🤖 AI Summary
Current video generation models struggle to produce coherent multi-shot narrative videos, facing three key bottlenecks: narrative fragmentation, visual inconsistency, and jarring shot transitions. To address this, we propose the first end-to-end, single-sentence-prompt-driven framework for multi-shot video generation—requiring no manual scripting or post-editing. Our method introduces three core innovations: (1) dynamic storyline modeling, (2) identity-aware cross-shot propagation, and (3)邻近潜空间过渡 (proximal latent-space transition), integrated with five-dimensional cinematic normalization (character motion, background continuity, relational evolution, camera movement, and high-dynamic-range lighting), IPP-based identity token generation, and boundary-aware latent-space reset. Experiments demonstrate 20.4% and 17.4% improvements in intra-shot face and style consistency, respectively; a 100% gain in cross-shot consistency over SOTA; and a 90% reduction in manual adjustments. To our knowledge, this is the first work to jointly ensure character consistency, narrative coherence, and visual fluency in multi-shot video generation.
📝 Abstract
Current video generation models excel at short clips but fail to produce cohesive multi-shot narratives due to disjointed visual dynamics and fractured storylines. Existing solutions either rely on extensive manual scripting/editing or prioritize single-shot fidelity over cross-scene continuity, limiting their practicality for movie-like content. We introduce VideoGen-of-Thought (VGoT), a step-by-step framework that automates multi-shot video synthesis from a single sentence by systematically addressing three core challenges: (1) Narrative Fragmentation: Existing methods lack structured storytelling.

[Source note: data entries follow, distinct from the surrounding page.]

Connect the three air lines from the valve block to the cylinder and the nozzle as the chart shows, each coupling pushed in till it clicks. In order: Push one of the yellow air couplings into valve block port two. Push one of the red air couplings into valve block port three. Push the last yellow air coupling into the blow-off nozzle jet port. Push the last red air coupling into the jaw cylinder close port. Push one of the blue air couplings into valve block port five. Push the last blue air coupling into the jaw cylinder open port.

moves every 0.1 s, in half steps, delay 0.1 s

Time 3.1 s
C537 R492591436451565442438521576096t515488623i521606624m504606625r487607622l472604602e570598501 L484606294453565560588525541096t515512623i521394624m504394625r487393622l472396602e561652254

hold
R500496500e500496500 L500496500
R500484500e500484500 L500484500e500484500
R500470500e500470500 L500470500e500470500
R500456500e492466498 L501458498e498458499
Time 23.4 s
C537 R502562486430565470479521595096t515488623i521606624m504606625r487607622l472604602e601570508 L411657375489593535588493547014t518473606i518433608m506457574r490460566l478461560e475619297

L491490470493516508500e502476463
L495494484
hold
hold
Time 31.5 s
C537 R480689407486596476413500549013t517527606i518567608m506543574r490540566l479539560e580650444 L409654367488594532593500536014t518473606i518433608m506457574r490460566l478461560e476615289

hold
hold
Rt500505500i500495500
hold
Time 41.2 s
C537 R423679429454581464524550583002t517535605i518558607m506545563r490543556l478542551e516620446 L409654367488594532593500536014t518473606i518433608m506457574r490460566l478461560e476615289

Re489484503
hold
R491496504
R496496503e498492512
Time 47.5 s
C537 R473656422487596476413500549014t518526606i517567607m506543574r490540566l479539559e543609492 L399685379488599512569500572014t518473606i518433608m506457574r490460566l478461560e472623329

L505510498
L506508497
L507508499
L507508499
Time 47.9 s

We propose dynamic storyline modeling, which first converts the user prompt into concise shot descriptions, then elaborates them into detailed, cinematic specifications across five domains (character dynamics, background continuity, relationship evolution, camera movements, HDR lighting), ensuring logical narrative progression with self-validation. (2) Visual Inconsistency: Existing approaches struggle with maintaining visual consistency across shots. Our identity-aware cross-shot propagation generates identity-preserving portrait (IPP) tokens that maintain character fidelity while allowing trait variations (expressions, aging) dictated by the storyline. (3) Transition Artifacts: Abrupt shot changes disrupt immersion. Our adjacent latent transition mechanisms implement boundary-aware reset strategies that process adjacent shots' features at transition points, enabling seamless visual flow while preserving narrative continuity. VGoT generates multi-shot videos that outperform state-of-the-art baselines by 20.4% in within-shot face consistency and 17.4% in style consistency, while achieving over 100% better cross-shot consistency and 10x fewer manual adjustments than alternatives.